WASHINGTON – Today Senator John Kerry (D-Mass.) chaired a hearing before the Committee on Small Business and Entrepreneurship to examine the challenges and solutions for small businesses in the federal contracting arena. The hearing focused on barriers to success for small business, such as a maze of complicated regulations, contract bundling, size standards with loopholes for big businesses, a lack of protections for sub-contractors, and a General Services Administration schedule that’s difficult to navigate.



“The federal contracting deck is pretty heavily stacked against small businesses,” said Kerry. “The Bush Administration keeps telling us they’re making progress, but we’re not seeing the results. And that means small firms are having a more difficult time staying competitive and doing business with the government. We can do better, and today’s hearing is a first step towards developing comprehensive contracting legislation that I will introduce later this year.”



According to Eagle Eye Publishers, the federal government spent more than $412 billion in contracts last year. Yet only about 20 percent went to small businesses, falling short of the federally mandated 23 percent. That means that more than $12 billion dollars didn’t go to small businesses that should have.

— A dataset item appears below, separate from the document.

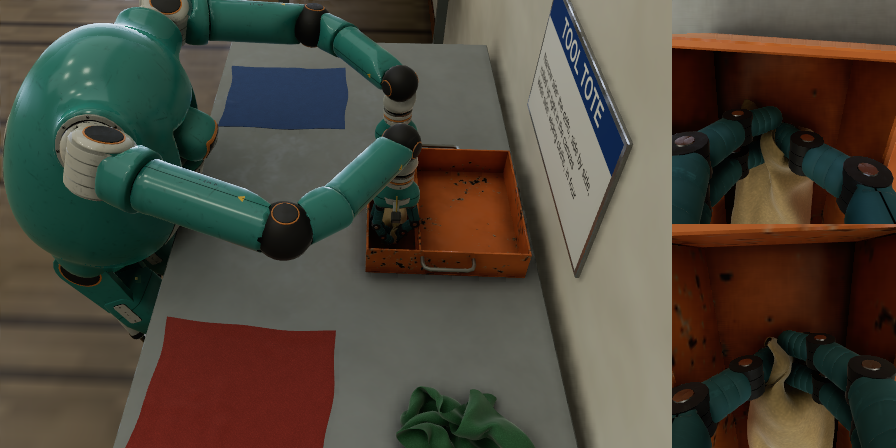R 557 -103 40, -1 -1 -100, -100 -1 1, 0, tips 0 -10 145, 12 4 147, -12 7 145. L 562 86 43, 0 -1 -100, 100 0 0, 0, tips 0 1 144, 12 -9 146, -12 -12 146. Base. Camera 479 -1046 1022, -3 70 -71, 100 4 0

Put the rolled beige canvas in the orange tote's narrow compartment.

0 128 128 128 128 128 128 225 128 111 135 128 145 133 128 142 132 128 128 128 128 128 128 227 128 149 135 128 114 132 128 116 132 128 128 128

Kerry pressed the Bush Administration to implement the Women’s Procurement Program which became law in 2000 and to make a real effort to contract with service disabled veterans, noting the Committee’s January 2007 hearing on veterans entrepreneurship issues “lit a fire” within the Department of Defense to do more. Kerry also questioned why the Small Business Administration only requested nine Procurement Center Representatives (PCRs) this year to oversee more than $400 billion in federal contracts while he and Ranking Member Olympia Snowe (R-Maine) have pushed for 100 additional PCRs. Currently there are only about 40 full-time PCRs.